I will show a way how to prove inequalities. For example, The proof will be very similar to proving for all natural numbers n, 2^n > 10n, but I will show how to prove k^n > 10n.
Question: Prove for all natural numbers n, there exist a natural number k, k^n > 10n
First we want to find a claim that suits the proof. So lets use predicate P(n), with parameter n. Claim: P(n): Prove for all natural numbers n, (*) there exist a natural number k, k^n > 10n. Now as you can see there is the unknown k. You get to choose a k. Now the claim should seem straight forward that you want to show that given any value of n, k^n will always be greater than 10n.

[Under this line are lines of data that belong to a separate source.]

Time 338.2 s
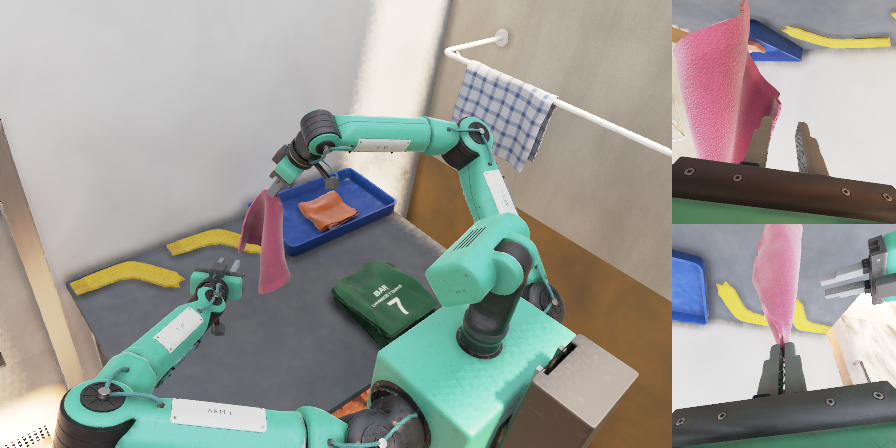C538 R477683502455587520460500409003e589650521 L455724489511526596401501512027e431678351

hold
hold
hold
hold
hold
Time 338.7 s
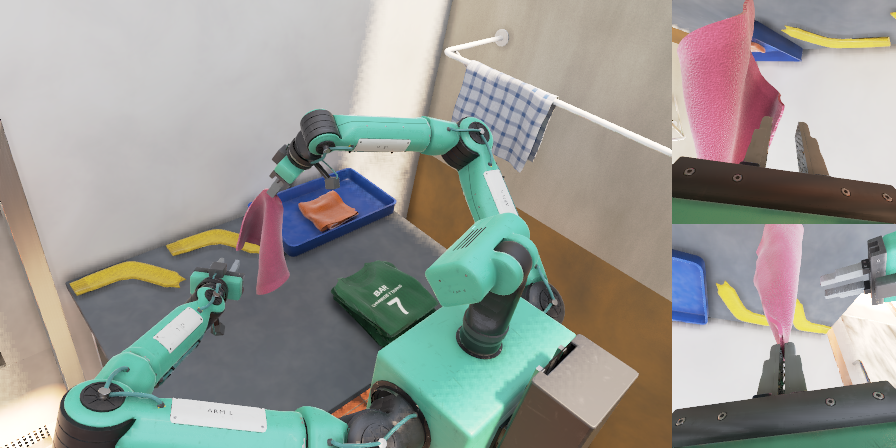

As you notice, there is a missing part of the claim by (*). We must find a breakpoint that that it will satisfy the inequality for all natural numbers (we want in the form of n>=B, where B is the breakpoint). Here is where it gets slightly “messy”.
(1) By messiness, we will need to do a bit a scratch work in order to get a value for the breakpoint that satisfies the inequality.
(2) First look at the set of natural numbers (the set [0, inf]). Take the very base case which is n=0. As you can see k^0 = 1 is greater than 10(0) = 0. But don’t get ahead of yourself.
(3) Here is where the tricky part comes along. As we can see (2) does satisfy the proof (since 1 > 0) but don't assume that the breakpoint can be n>=0. Take a look at values n=1. Then we have k^1 > 10(1) but if we choose k to be 10 or less, this statement will fail.
(4) When you find two consecutive numbers that satisfy the inequality, then this is where we can call it our breakpoint.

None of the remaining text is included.